Kedua, meminta dilakukan evaluasi menyeluruh terhadap seluruh rencana belanja fasilitas rumah dinas yang dinilai tidak memiliki urgensi bagi kepentingan publik.
Ketiga, mendorong adanya transparansi dan akuntabilitas yang lebih kuat dalam pengelolaan anggaran daerah agar tidak digunakan untuk kepentingan elit semata.
Keempat, mendesak DPRD Sumatera Selatan untuk kembali menempatkan kepentingan rakyat sebagai prioritas utama dalam setiap kebijakan penganggaran daerah.
EW LMND Sumsel menegaskan bahwa wakil rakyat seharusnya menunjukkan keberpihakan nyata kepada masyarakat, bukan justru menampilkan simbol kemewahan yang berpotensi melukai rasa keadilan rakyat.

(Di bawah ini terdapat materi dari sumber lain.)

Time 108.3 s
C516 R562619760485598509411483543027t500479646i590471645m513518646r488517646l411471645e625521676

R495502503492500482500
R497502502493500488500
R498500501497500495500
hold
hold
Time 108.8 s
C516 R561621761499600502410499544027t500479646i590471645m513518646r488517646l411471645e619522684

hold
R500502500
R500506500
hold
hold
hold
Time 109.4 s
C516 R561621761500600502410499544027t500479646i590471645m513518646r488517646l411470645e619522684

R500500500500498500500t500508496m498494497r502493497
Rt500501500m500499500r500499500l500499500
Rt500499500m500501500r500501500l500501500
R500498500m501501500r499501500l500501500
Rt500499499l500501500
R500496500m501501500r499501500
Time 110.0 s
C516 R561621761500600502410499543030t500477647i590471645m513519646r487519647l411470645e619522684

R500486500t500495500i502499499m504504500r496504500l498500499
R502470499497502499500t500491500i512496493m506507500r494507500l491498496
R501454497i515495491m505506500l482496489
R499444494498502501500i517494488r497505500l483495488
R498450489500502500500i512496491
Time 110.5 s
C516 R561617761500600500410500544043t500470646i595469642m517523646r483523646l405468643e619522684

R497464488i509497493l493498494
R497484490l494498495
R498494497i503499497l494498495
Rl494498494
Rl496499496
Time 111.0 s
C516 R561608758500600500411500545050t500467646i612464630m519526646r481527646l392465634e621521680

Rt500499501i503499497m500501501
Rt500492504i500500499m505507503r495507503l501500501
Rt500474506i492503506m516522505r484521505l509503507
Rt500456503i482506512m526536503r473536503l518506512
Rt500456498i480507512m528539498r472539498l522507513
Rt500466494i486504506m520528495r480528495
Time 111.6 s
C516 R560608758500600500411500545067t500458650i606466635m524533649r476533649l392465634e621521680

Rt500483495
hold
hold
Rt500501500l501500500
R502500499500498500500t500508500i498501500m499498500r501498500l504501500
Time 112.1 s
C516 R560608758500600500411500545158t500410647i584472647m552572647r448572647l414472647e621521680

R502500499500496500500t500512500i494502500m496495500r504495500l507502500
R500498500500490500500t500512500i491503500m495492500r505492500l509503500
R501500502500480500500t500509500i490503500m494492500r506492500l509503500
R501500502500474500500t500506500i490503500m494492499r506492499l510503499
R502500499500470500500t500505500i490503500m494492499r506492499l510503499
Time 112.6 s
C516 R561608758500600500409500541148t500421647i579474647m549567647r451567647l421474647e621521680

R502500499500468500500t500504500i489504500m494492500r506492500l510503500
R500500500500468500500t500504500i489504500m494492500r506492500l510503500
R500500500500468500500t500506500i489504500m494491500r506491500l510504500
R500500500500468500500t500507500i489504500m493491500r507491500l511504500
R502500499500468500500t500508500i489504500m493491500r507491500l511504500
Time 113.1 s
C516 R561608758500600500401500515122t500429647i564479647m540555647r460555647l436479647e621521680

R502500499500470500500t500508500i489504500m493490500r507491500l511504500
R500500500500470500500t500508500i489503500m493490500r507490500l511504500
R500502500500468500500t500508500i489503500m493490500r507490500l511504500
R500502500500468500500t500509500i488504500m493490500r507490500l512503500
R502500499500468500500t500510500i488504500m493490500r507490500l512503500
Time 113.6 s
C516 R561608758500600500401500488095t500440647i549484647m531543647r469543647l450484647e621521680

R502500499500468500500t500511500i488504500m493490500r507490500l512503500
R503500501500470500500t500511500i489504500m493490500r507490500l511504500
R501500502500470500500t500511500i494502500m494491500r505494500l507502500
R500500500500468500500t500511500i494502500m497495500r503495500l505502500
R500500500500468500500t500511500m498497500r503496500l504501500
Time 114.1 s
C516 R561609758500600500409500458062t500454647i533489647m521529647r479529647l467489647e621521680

“Rakyat tidak membutuhkan wakil yang hidup nyaman dengan fasilitas berlebihan dari uang rakyat. Rakyat membutuhkan wakil yang bekerja sungguh-sungguh memperjuangkan kesejahteraan mereka. Karena itu, kami meminta DPRD Sumsel menghentikan praktik penganggaran yang tidak berpihak pada rakyat dan segera mengembalikan orientasi kebijakan kepada kepentingan publik,” tutup Ferry Maulana.